The 2011 draft guidance governing when a change to a class II device should trigger a new regulatory filing was highly controversial, and Congress instructed the FDA to withdraw the document. However, Yarmela Pavlovic of the San Francisco office of Hogan Lovells told Medical Device Daily that the revised draft released in August is not only more nuanced, it also forces companies that previously may have been less than fully diligent about such matters to make the same effort as their more meticulous brethren.

The Center for Devices and Radiological Health penned a new "510(k) changes" draft in August, the second attempt to overhaul the K97 memo, which as its name suggests came into being in 1997. One of the controversies surrounding the 2011 attempt was that it seemed to ensure the agency would be swamped with a large volume of additional regulatory filings at a time when the FDA's resources were already strained.

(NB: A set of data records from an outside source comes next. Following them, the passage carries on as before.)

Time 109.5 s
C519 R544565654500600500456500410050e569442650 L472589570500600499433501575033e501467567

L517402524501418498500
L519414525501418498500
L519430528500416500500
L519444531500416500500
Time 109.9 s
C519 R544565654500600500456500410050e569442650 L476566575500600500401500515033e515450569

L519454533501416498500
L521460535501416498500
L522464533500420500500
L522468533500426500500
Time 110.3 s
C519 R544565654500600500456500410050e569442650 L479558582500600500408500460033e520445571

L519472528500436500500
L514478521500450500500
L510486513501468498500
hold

Some who commented to the docket for the 2011 version suggested the K97 memo and the quality systems regulations would suffice to handle any concerns the agency had about industry's understanding of when a device could be altered without the need for a new 510(k) application. Industry lobbied Capitol Hill intensively as the discussion of the 2011 version unwound, however, and Congress responded by requiring the agency drop the document via the Food and Drug Administration Safety and Innovation Act of 2012. (See Medical Device Daily, Aug. 8, 2016.)

Pavlovic said any effect on the volume of 510(k) filings that would stem from adherence to this latest draft guidance would likely be negligible, at least from the agency's standpoint. "I do think for some manufacturers, it will increase the frequency with which they will file 510(k)s, but not nearly the extent to which" the predecessor draft would have required, she said, describing this latest iteration as "a more nuanced version of the 2011 draft," which she characterized as more of a sea change.

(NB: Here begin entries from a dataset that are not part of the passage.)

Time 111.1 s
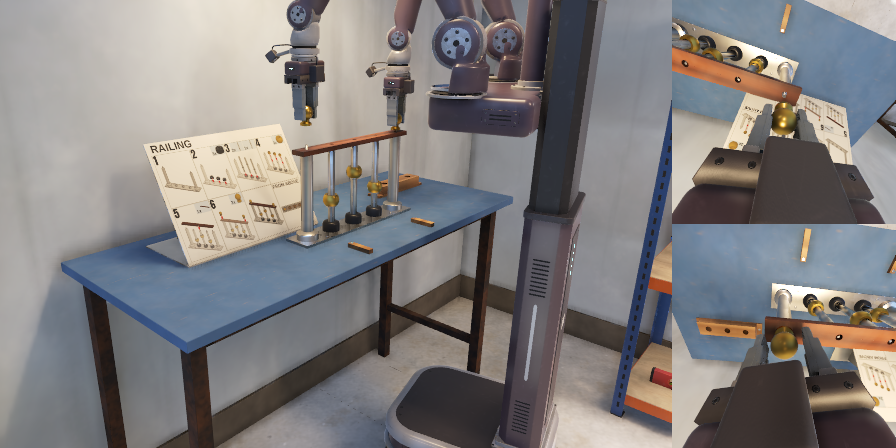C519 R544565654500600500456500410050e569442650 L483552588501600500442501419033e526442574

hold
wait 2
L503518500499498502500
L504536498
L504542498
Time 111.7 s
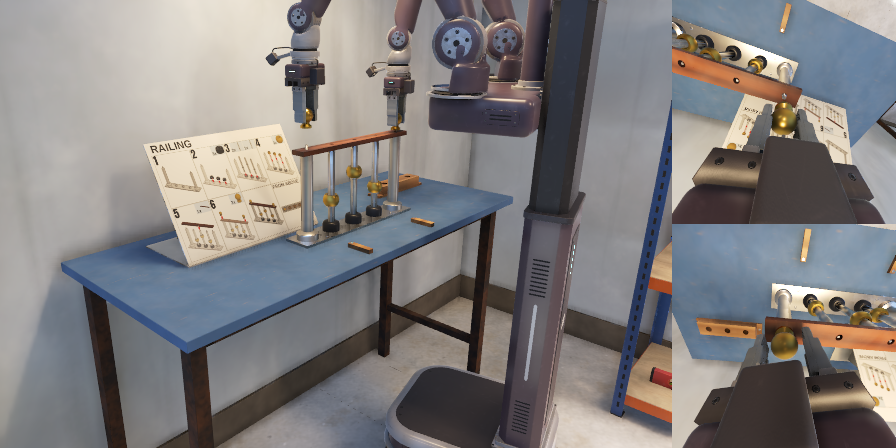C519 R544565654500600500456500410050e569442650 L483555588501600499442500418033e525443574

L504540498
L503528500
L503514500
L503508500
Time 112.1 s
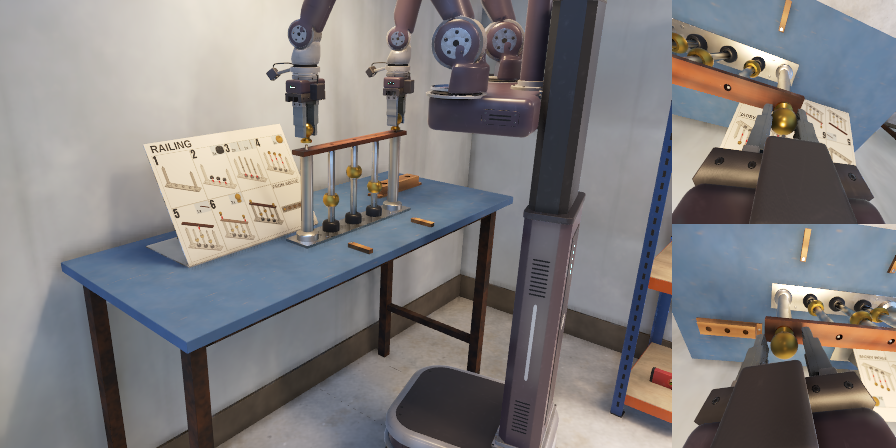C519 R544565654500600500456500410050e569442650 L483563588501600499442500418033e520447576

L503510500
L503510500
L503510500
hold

In the past, the FDA often seemed to take the position that more than one change to an existing 510(k) design or labeling was cause for a new filing, but there are instances in which even a single change clearly requires a new 510(k). "Some industry players weren't always doing that, so you occasionally had circumstances in which [the latest configuration of a device] looked quite different" from the existing clearance, Pavlovic observed.

Pavlovic said this new draft may go a long way toward ensuring that no one benefits from the use of regulatory short-cuts, in part because the draft is more explicit about a need to document the rationale for not filing a new 510(k) application. Once the draft is finalized, device makers will "have a better sense of whether your competitors are taking the same approach you're taking," because implementation of the documentation mandates "puts everyone on a more flat playing surface," she said.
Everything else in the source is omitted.